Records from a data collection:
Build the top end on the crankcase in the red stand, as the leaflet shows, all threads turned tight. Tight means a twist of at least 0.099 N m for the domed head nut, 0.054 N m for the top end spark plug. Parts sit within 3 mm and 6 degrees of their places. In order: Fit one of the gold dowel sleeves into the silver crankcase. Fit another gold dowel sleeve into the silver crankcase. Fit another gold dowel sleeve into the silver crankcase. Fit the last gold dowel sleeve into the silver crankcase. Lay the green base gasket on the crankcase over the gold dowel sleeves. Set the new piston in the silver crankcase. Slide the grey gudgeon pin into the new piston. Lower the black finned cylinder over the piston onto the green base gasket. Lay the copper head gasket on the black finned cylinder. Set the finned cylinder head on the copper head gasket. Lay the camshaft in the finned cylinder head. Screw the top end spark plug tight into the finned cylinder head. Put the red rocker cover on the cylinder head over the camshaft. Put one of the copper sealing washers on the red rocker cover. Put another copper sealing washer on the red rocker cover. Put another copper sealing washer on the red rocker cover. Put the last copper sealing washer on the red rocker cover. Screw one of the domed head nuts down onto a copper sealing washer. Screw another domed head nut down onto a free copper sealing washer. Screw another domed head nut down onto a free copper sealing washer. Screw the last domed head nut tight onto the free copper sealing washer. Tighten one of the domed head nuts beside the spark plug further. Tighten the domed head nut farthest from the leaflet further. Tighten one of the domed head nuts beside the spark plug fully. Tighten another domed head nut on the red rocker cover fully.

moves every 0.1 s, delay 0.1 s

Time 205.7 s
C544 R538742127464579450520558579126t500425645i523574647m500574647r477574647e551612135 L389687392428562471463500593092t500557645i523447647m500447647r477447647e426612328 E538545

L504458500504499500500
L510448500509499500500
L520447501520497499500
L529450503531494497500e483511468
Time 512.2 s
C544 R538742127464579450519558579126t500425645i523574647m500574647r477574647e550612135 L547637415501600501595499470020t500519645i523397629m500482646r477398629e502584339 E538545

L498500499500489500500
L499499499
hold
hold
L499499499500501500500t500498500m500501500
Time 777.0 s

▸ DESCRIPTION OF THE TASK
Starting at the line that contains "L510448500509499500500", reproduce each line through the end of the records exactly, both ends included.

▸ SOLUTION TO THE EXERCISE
L510448500509499500500
L520447501520497499500
L529450503531494497500e483511468
Time 512.2 s
C544 R538742127464579450519558579126t500425645i523574647m500574647r477574647e550612135 L547637415501600501595499470020t500519645i523397629m500482646r477398629e502584339 E538545

L498500499500489500500
L499499499
hold
hold
L499499499500501500500t500498500m500501500
Time 777.0 s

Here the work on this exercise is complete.